Cuando empezó a convencerse de que en la casa ocurrían cosas que ella misma no hacía, Lianne llamó a Jennifer. Naturalmente ahora no podía pasar a verla, pero sí pudo darle algunos consejos. Si realmente se trataba de una aparición espiritual, no había nada que temer. Podía quemar salvia blanca para purificar la casa, aunque ella no tenía. Las velas plateadas o blancas podían ayudar a establecer contacto con el espíritu. Si quería hacerlo, claro.

Durante dos días estuvo dudando, hasta que una noche se despertó sobresaltada por un enorme golpe. Permaneció un rato tumbada, temblando. Cuando fue a ver qué había pasado, descubrió que la aspiradora había caído de la repisa de la cocina.

Bueno, esa ya podemos darla por perdida.

Volvió a su habitación y sacó las velas blancas de su cajón.

—Bueno, espíritu, quienquiera que seas, hazte oír.

Encendió las velas y las colocó formando un círculo. Durante casi una hora permaneció sentada en el suelo, con la espalda apoyada en el sofá-cama, esperando a que ocurriera algo. Empezó a darle sueño otra vez.

 

Entré por la puerta principal y subí las escaleras hasta nuestra casa. Llevaba una cesta en el brazo y con la otra mano levantaba un poco mis largas faldas para no tropezar.

—Las raciones de pan han vuelto a reducirse, madre. Pero sí he podido conseguir nuestra ración de carne para esta semana.

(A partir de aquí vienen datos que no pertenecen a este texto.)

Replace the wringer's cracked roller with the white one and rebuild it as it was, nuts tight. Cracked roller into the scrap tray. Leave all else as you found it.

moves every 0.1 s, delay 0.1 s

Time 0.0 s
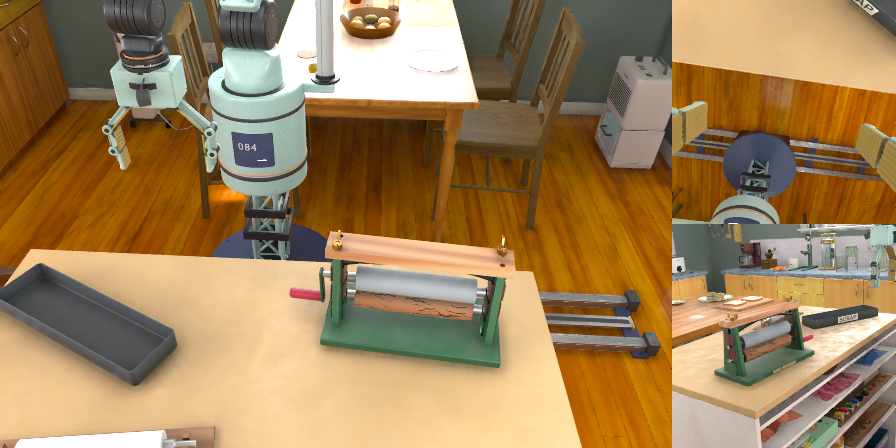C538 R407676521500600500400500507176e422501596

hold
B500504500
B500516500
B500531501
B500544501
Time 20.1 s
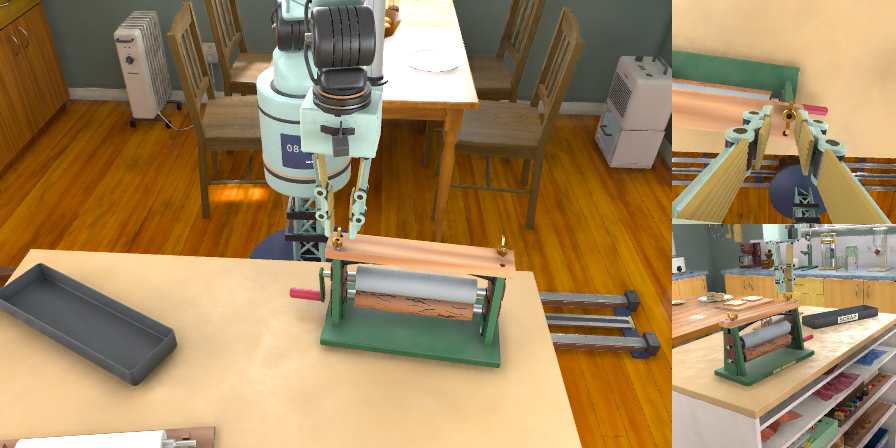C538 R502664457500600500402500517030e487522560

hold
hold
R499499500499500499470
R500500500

Me quité el sombrero y, junto con mi madre, empezamos a sacar las cosas de la cesta. Mis tres hermanos pequeños y una hermanita corrían entre nosotras. Madre puso una olla sobre la estufa para que pudiéramos preparar sopa y yo empecé a pelar las patatas.

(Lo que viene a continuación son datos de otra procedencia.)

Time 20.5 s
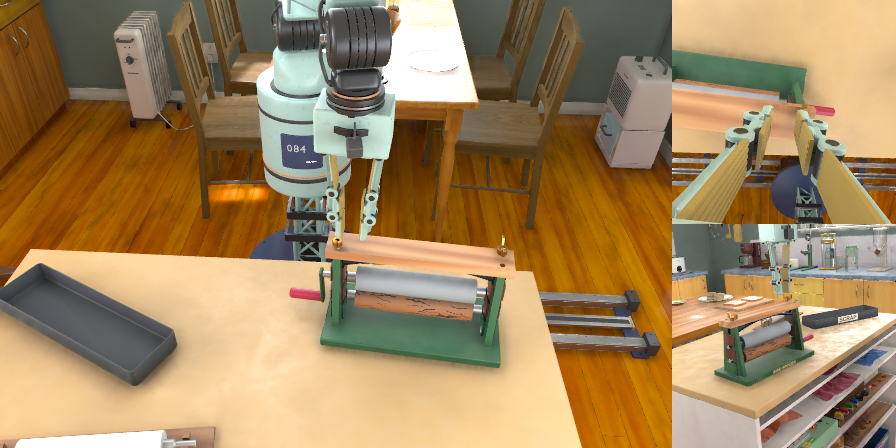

—¿Has oído alguna noticia?

—Dicen que Jannie, ya sabes, la de Geert, tiene la gripe española.

—Eso no es muy bueno. Pero todo el mundo dice que no es para tanto, así que ya veremos. ¿Y la guerra?

—Nada nuevo. Espero que termine pronto y que padre vuelva a casa.

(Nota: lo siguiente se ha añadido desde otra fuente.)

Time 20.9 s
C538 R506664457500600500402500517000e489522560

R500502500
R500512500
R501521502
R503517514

Madre puso el pequeño trozo de carne en la olla para que se cociera lentamente. Cuando hacíamos sopa, la carne duraba mucho más.

 

Lianne se despertó, todavía en el suelo. Su espalda estaba en una postura incómoda y tenía frío.

¡Qué sueño tan extraño había tenido! Había sido una muchacha en la época de la gripe española. Pero aquí mismo, ¡en esta casa!

Fue a la habitación delantera, el cuarto de Sandy. Por suerte, las habitaciones de sus compañeros no estaban cerradas con llave. Aquello había sido la sala de estar. Allí, junto a la repisa de la chimenea, había estado la estufa donde ella y su madre cocinaban la sopa.

Tomó su portátil y empezó a buscar información. La gripe española había sido una pandemia gigantesca, aproximadamente un siglo atrás, durante la Primera Guerra Mundial. Sí, encajaba. En su sueño también había hablado de la guerra.

Y ahora había otra pandemia.

Su apartamento era más difícil de localizar, hasta que de pronto encontró en Wikipedia un artículo sobre los bloques Berlage. Aquellas habían sido viviendas obreras, recién construidas por aquella época.

Todo eso empezó a ponerla un poco nerviosa. El sueño había sido tan real que no parecía un simple sueño. No tenía ninguno de los elementos extraños que suelen tener los sueños.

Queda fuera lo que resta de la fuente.